Bunu yapanlar aşırı uçlarda! Bakınız tahterevallinin iki ucuna oturmuşlar nöbetle birbirlerini indirip kaldırıyorlar. Birbirlerine ihtiyaçları var. En vahimi de şu; iki uçtan başka yerde duruş olmazmış şeklinde diğer insanları uçlara itiyorlar! Oysa "Orta yol" denge "Sırat" noktası var. Karşılıklı birbirlerini indirip kaldıracaklarına ortadaki direği yükseltseler ikisi de yükselecek hemde birbirlerini indirip kaldırmaları gerekmeyecek denge olursa... Galip ve mağlup davranışını bilirsiniz; aşırı uçtakiler dengeyi kendi lehlerine bozup yukarı çıktıklarında yükseklik onları çarpar ve diğer insanları "Böcek" gibi görmeye başlarlar. Denge diğer taraf lehine bozulunca da yakınmaya başlarlar çünkü önceden "Böcek" gördükleri şimdi onları aynı şekilde görmeye başlamıştır. Bu kapsamda mağlup olanlar çaresizlikten saldırganlaşır veya yalakalaşır! Saldırganlaşanların galiplere gücü yetmediğinden kendine yakın olanlara saldırması sık rastlanır. Bu nedenle kulaklarına çöple değilmez. Kolunuzu ısırırlar mazallah... Bir de sık rastladığım; kişi kendi önemini artırmaya çalışır elbet bu en doğal hakkı; sorun şurada: ilk zamanlar yanında yer alanları kendini önemli bulduğu noktada harcar! Buna "Kıdem basması" denir. Bu kişiler beraberce yürüdükleri insanlar sayesinde yükselirler veya kendi çabasıyla yükselirler, fark etmez; yükseldiklerine inandıkları noktada ilk yanında olanları harcarlar. Bu da sık rastlanan bir durumdur.

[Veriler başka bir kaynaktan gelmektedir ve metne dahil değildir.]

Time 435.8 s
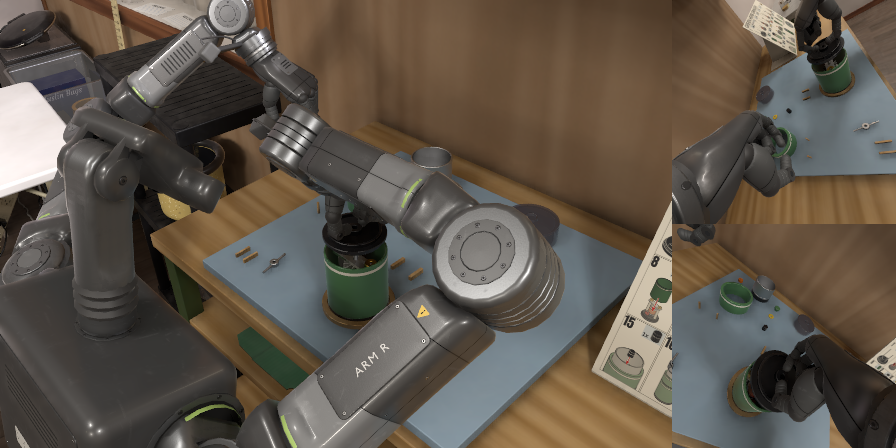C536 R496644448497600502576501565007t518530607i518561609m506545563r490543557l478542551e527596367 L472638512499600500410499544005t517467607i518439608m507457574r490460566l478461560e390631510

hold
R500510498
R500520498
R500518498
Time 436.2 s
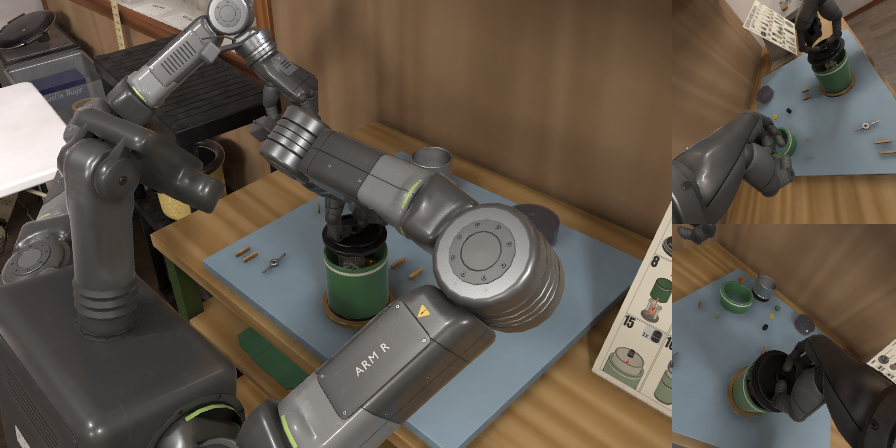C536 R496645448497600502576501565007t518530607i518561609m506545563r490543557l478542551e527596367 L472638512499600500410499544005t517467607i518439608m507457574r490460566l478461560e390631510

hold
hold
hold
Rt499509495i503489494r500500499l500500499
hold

Son tahlilde; kişi kendi olmalı, ısmarlama fikirlerle, dolma akılla yol alınmaz! Vefalı olmalı çünkü insanlık noktasında kimse diğerinden önde değildir! Kabiliyetler açısından zaten kabiliyeti olan sivrilecek. Buna dikkat edelim. Yoksa örnek verdiğim tahterevallinin bir ucuna itiliverir, haberi bile olmaz. "Dost acı söyler" derler ama dost "Doğru" söylesin, doğru olsun, acısı başka konu.
Bir fıkrayı da ekleyim bari; yılanla tilki dost olmuşlar, dere kenarına gelince yılan kurnazlık edip tilkiye demiş "Ben sudan korkarım, boynuna dolanıyımda beni karşıya geçir" Tilki dostunun bu isteğini kabul etmiş. Tam suyun ortasına geldiklerinde yılan tilkinin boğazını sıklamaya onu boğmaya yeltenmiş. Tilki yılandan kurnaz, demiş; "Ben fenalaşıyorum, öleceğim galiba; uzat başını da son bir kez göreyim yüzünü, vedalaşalım" Yılan kendinden emin başını uzatınca tilki yılanın kafasını kapıvermiş. Dere kenarına yılanın cansız bedenini uzatmış ve şöyle demiş; "Dost dediğin işte böyle dosdoğru olur!"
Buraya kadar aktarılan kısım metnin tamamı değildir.